Вот это "уродство" истории, о котором здесь говорит Божко, есть вечная
повторяемость и "скука" тех законов, по которым человеку суждено жить в
настоящем. Но по Платонову (и по соцреализму), при новом строе сама история
как бы все время идет на подъем, потому что ее сложившиеся в прежнее время
законы отменены. В "Сокровенном человеке", например, есть такое рассуждение
о красноармейцах, едущих на фронт:
"Молодые, они строили себе новую страну для долгой будущей жизни, в
неистовстве истребляя все, что не ладилось с их мечтой о счастье бедных
людей, которому они были научены политруком. # Они еще не знали ценности
жизни, и поэтому им была неизвестна трусость -- жалость потерять свое тело.
Из детства они вышли в войну, не пережив ни любви, ни наслаждения мыслью, ни
созерцания того неимоверного мира, где они находились. Они были неизвестны
самим себе. Поэтому красноармейцы не имели в душе цепей, которые приковывали
бы их внимание к своей личности. Поэтому они жили полной общей жизнью с
природой и историей,-- и история бежала в те годы, как паровоз, таща за
собой на подъем всемирный груз нищеты, отчаяния и смиренной косности".

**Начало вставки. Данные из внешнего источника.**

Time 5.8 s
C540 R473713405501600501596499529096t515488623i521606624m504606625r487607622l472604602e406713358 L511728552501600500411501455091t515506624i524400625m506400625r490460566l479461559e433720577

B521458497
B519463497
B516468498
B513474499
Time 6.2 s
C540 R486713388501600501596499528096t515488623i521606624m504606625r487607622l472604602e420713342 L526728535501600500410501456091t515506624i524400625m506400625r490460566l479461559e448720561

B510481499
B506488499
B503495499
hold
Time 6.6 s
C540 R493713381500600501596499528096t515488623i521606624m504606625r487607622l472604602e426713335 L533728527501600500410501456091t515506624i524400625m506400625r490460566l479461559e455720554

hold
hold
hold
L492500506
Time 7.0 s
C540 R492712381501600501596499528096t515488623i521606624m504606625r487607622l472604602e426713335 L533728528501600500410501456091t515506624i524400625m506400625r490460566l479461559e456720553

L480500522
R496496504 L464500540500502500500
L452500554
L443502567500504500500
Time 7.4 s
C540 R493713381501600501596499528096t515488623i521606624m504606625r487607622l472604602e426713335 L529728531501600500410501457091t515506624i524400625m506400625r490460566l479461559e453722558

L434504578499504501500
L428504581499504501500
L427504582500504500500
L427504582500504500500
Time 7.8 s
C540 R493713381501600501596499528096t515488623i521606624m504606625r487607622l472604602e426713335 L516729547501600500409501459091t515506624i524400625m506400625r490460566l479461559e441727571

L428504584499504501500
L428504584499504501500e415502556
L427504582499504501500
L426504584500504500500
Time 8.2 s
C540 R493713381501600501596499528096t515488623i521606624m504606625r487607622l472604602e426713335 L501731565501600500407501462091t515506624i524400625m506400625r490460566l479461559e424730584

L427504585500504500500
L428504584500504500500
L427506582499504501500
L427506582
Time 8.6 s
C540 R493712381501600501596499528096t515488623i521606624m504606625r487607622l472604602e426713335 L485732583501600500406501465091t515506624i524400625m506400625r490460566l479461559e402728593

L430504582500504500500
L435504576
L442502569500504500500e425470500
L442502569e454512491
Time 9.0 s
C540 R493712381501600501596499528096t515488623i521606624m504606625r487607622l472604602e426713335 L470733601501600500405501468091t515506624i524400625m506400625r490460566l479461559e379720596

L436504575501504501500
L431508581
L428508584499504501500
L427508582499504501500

Но теперешняя история, запечатленная в вечном и неизменном времени,
снова оказывается удалена и оторвана от реальной жизни, это именно та
выдуманная большевиками история, которую они навязывают и в которую насильно
"втягивают" всю страну, как паровоз, ведущий за собой состав: за ней-то
реальной жизни и приходится бежать, не поспевая ("задрав штаны, бежать за
комсомолом", согласно Есенину). Именно это вечное "историческое" время -
треплет и морит людей в их жизни, заставляя страдать и перекраивать
привычную жизнь по идеальным образцам:
"Историческое время и злые силы свирепого мирового вещества совместно
трепали и морили людей, а они, поев и отоспавшись, снова жили, розовели и
верили в свое особое дело".
Вполне ли сам Платонов стоит на точке зрения именно такой "исторической
необходимости", сказать трудно. Скорее, все-таки, он сохраняет по отношению
к ней - и позволяет сохранять нам - определенную дистанцию. Уж очень круто
она обходится с его народом.
В одном из ключевых мест повести "Сокровенный человек" загадочно
говорится, что Пухов рассказал двум своим старым знакомым слесарям
"свою историю - как раз то, что с ним не случилось, а что было -
осталось неизвестным, и сам Пухов забывать начал".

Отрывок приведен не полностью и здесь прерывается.